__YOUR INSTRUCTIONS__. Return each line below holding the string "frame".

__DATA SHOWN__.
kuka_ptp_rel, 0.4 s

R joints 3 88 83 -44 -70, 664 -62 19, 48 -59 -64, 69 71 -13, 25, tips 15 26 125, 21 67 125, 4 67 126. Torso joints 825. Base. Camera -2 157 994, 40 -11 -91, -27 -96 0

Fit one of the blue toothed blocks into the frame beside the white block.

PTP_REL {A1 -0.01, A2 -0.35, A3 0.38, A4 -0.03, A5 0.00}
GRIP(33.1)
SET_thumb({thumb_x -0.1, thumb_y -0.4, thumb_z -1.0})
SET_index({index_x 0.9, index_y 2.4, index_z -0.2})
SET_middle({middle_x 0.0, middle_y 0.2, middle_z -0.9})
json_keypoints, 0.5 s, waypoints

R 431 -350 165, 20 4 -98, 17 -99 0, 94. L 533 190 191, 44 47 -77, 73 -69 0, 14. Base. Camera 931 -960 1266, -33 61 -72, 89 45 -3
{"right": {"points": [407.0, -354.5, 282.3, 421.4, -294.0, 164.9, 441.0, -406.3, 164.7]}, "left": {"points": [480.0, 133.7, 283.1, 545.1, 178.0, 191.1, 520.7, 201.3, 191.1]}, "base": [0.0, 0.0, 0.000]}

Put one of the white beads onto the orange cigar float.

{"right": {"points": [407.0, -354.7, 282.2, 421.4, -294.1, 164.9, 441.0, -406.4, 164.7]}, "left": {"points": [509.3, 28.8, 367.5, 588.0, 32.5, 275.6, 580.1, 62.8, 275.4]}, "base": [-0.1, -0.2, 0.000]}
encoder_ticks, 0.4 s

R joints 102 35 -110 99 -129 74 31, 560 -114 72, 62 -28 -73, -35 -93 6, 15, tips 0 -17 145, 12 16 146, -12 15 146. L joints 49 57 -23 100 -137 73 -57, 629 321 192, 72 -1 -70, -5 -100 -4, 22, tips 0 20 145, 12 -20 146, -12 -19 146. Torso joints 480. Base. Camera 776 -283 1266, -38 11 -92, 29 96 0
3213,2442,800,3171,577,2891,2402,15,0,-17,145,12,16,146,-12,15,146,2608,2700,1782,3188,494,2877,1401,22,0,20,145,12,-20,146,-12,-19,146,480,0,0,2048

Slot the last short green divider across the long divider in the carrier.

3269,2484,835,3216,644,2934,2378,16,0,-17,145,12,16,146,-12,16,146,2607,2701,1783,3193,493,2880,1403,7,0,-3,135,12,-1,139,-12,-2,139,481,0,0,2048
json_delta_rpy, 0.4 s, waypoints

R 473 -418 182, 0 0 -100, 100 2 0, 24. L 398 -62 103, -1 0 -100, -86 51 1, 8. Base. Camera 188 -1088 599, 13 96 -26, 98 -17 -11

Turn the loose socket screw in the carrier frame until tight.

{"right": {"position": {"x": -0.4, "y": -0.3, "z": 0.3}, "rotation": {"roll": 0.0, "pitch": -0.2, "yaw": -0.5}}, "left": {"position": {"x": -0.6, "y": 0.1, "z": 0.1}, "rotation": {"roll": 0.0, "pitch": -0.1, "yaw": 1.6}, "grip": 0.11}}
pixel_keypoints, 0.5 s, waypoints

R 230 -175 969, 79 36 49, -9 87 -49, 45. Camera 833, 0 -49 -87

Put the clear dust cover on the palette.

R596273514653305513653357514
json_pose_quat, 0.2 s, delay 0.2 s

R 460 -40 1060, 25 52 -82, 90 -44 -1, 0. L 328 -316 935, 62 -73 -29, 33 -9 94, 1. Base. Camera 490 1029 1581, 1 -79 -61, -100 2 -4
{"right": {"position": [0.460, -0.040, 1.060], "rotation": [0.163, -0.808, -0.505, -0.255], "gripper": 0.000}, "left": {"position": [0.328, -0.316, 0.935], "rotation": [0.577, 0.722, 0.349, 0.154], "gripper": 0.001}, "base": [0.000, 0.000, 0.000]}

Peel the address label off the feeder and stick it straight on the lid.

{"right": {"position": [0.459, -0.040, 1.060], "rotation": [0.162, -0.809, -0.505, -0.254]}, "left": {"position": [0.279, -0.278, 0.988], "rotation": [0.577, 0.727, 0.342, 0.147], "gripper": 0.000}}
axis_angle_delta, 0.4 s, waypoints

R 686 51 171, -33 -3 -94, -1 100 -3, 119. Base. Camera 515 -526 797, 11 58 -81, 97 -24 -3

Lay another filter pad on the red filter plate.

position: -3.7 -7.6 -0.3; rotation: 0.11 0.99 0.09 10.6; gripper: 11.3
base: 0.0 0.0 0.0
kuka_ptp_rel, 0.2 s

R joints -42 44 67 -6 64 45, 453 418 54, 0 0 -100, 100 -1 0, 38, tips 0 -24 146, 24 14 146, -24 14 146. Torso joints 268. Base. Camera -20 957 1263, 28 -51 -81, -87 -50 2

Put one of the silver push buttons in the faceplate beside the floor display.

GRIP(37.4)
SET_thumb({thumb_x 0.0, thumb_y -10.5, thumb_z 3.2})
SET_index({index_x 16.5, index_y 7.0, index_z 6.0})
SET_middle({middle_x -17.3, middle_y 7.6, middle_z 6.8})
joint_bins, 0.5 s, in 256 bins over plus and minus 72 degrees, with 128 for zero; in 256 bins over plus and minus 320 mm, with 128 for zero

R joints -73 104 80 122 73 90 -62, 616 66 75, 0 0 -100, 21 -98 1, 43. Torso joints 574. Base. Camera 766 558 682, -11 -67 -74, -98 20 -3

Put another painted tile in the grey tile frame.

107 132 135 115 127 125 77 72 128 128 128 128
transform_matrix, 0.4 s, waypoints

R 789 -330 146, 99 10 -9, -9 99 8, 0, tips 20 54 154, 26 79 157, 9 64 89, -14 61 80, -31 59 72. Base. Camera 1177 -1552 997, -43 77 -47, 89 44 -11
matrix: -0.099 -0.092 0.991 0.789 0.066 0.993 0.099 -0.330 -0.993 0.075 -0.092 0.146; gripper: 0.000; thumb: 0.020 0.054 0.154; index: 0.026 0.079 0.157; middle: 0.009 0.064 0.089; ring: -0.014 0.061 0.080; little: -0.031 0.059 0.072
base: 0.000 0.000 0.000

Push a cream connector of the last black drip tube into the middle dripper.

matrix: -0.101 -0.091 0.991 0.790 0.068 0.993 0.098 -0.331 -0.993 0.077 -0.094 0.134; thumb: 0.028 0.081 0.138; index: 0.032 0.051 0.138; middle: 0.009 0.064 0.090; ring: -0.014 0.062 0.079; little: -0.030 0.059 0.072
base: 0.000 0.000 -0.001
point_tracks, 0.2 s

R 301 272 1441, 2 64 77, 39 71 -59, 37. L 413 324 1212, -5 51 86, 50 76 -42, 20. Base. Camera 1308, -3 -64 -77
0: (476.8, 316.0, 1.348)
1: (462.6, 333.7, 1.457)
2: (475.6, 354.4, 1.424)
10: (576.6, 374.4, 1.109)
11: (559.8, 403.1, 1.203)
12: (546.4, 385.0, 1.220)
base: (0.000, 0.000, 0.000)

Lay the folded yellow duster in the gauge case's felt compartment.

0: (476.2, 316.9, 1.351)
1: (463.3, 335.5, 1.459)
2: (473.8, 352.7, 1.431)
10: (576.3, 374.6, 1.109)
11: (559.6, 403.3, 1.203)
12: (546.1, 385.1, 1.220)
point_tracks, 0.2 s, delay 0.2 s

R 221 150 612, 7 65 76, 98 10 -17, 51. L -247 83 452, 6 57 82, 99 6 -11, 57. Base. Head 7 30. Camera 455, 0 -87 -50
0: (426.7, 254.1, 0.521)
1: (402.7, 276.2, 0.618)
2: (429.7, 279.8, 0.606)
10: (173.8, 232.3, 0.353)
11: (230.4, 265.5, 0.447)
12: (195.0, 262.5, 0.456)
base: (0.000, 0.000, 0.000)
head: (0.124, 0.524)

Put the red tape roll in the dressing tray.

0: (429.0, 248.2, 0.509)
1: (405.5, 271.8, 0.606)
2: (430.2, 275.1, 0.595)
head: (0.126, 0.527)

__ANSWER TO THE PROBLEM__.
Fit one of the blue toothed blocks into the frame beside the white block.
Turn the loose socket screw in the carrier frame until tight.
Put another painted tile in the grey tile frame.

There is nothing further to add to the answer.